Incredibly, Lander declines to make any criticism of Honeyman’s conduct because she wasn’t available to be interviewed.
“I do not make any criticism of Dr Honeyman because she was not a witness and was not available to be interviewed on this issue,” the report reads.
Tyllis, for his part, justified his failure to visit Oakden because what he knew about Oakden did not meet the “threshold” that would make such a visit necessary.
Lander disagreed, but declined to make a maladministration finding against Tyllis because he had “no knowledge that the facility and the standard of care at the facility were sub-optimal”.
No Chief Psychiatrist, responsible for monitoring the numbers on restraint and seclusion and for monitoring the standard of mental health care services across the state, had engaged in maladministration.
And then there’s the Premier himself.
His name appears in an appendix, listing the hundreds of complaints made to various authorities about Oakden over the years.
Weatherill was the recipient of a letter, also addressed to then-Minister for Mental Health Gail Gago, which described “serious issues impinging on consumer and staff safety, staffing and training level issues (and) dated management systems” in 2008.

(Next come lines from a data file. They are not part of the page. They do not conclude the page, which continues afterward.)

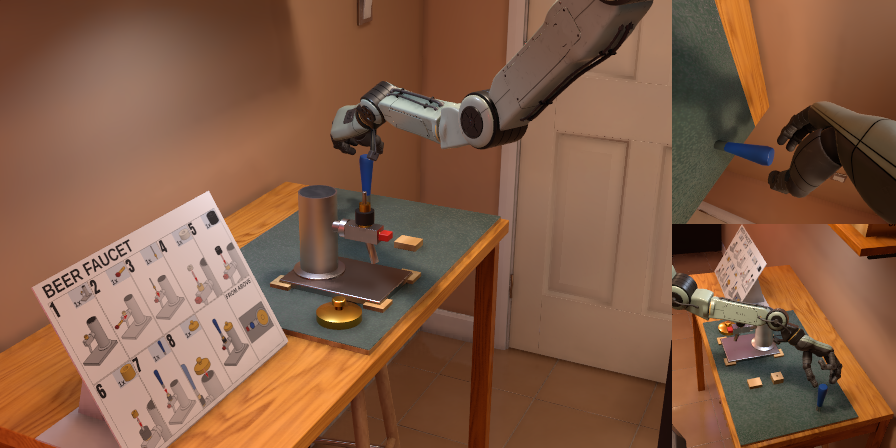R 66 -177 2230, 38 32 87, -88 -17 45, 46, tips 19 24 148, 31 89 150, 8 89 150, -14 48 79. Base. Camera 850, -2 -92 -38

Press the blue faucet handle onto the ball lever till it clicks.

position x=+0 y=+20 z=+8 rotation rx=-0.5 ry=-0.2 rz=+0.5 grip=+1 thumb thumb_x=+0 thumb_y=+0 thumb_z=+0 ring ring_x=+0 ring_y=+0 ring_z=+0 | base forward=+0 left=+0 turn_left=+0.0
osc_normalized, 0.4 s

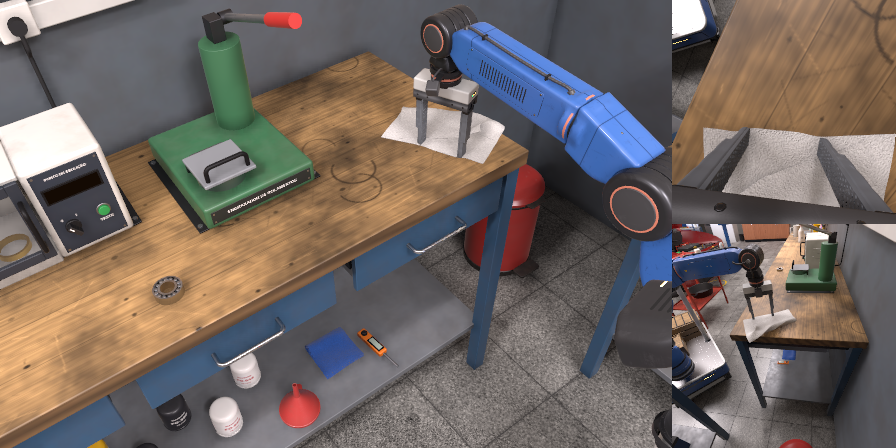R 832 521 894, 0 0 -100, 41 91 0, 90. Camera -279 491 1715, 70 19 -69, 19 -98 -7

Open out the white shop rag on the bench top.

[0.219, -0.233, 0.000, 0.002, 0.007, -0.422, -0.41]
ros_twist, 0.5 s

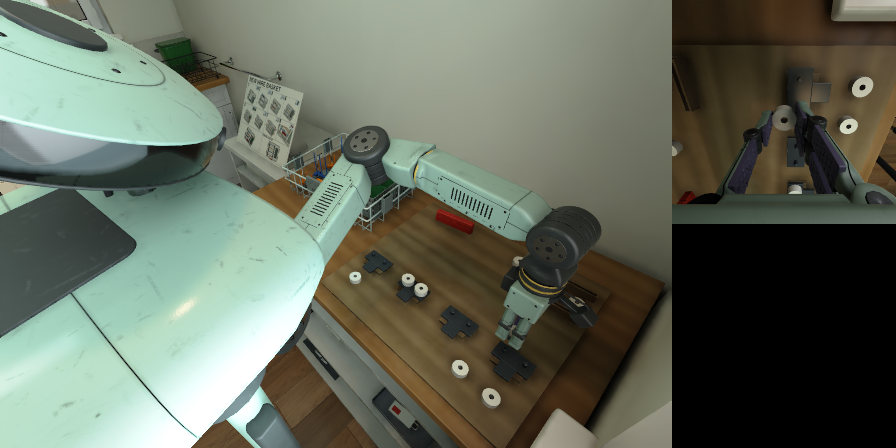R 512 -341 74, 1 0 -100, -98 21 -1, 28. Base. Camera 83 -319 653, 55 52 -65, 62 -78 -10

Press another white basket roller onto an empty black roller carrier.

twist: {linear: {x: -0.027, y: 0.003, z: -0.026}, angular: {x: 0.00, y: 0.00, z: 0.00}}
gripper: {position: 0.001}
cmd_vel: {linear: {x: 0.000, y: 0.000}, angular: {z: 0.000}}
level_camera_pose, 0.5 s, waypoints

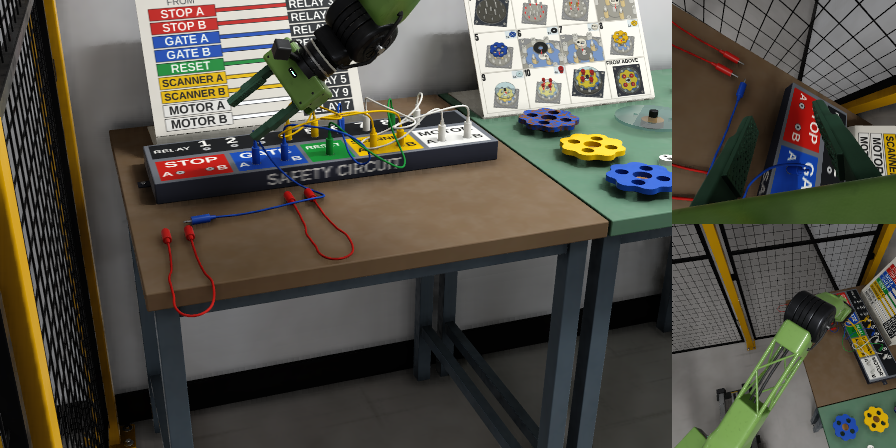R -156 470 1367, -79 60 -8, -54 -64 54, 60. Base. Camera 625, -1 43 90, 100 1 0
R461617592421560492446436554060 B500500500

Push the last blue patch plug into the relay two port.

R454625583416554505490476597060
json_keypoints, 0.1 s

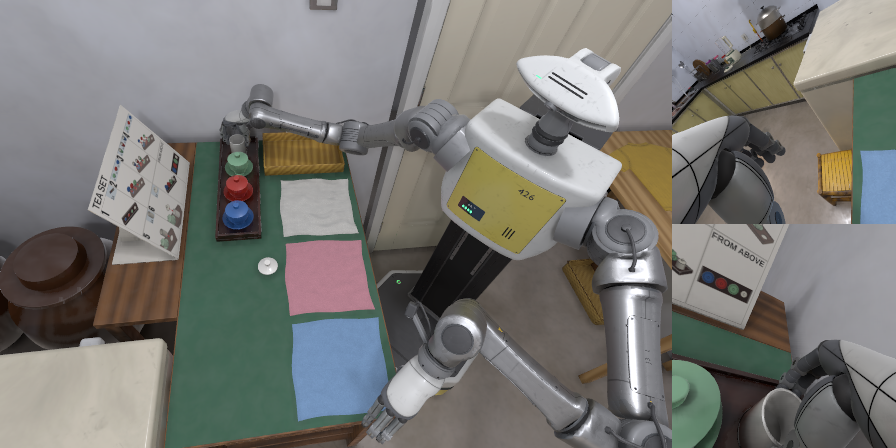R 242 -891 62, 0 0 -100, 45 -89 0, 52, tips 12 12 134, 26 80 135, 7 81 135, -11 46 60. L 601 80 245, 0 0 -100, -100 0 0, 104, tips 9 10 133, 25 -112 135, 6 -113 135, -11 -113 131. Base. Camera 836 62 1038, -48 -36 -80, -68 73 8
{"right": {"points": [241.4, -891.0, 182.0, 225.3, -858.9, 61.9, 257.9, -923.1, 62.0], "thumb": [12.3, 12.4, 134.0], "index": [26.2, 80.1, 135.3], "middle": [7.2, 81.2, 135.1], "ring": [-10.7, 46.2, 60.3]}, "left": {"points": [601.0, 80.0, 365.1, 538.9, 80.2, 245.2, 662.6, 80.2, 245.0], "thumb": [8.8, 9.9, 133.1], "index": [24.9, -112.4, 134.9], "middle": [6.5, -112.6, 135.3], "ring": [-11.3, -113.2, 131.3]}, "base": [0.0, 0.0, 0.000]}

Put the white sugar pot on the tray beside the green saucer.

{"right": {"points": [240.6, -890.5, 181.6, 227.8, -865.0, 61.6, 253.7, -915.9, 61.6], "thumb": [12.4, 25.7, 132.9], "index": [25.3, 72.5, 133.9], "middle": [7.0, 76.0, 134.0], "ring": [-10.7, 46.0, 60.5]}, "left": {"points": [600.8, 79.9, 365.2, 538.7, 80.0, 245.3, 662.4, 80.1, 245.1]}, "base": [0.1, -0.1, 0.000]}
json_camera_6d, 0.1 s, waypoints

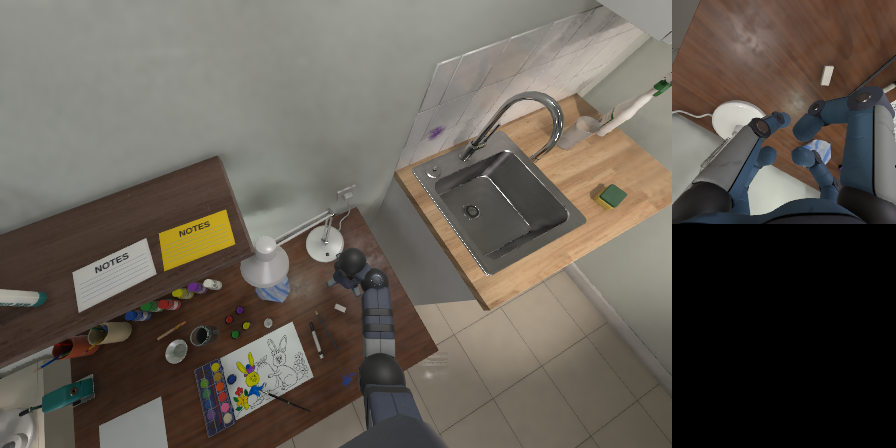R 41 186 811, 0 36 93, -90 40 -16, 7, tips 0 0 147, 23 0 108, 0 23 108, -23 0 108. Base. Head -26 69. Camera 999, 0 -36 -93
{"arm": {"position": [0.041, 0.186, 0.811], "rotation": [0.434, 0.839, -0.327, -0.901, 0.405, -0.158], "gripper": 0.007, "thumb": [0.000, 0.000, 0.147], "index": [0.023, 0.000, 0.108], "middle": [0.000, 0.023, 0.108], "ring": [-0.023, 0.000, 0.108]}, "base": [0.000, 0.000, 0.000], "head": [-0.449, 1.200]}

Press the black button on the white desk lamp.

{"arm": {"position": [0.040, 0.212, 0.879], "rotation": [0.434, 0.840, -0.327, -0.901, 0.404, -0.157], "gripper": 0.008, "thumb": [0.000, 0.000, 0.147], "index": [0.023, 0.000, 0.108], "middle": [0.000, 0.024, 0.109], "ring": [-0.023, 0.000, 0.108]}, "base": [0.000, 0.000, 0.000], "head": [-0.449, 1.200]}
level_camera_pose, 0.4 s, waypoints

The description bears a disturbing resemblance to what Groves found at Oakden in 2017.
Weatherill has declined to release the letter – just as he refused to release any cabinet documents to Lander’s investigation.
Weatherill (left) and Mental Health Minister Peter Malinauskas address questions on the ICAC report. Photo: Tony Lewis / InDaily
The letter is ignored in the body of Lander’s report.
Lander says he considered it during his investigation, but will not explain its significance, or describe its contents any further, or release the letter, citing the privacy of his investigation.
Maybe the letter wasn’t nearly as significant as it sounds, and the absence of any further explanation for it in Lander’s report is entirely justified as a function of the mind-boggling number of documents the commission had to process.
And maybe those who have led our mental health care system, which failed so comprehensively over so many years, really didn’t know enough to be culpable, despite being responsible.
Maybe each of them received true natural justice from Lander’s investigation.
We’ll just have to believe him, he says.
But we cannot possibly know.
By delivering and maintaining Australia’s most secretive ICAC, the Weatherill Government has made sure that the families of those who suffered at Oakden, and the public, will never be allowed to know.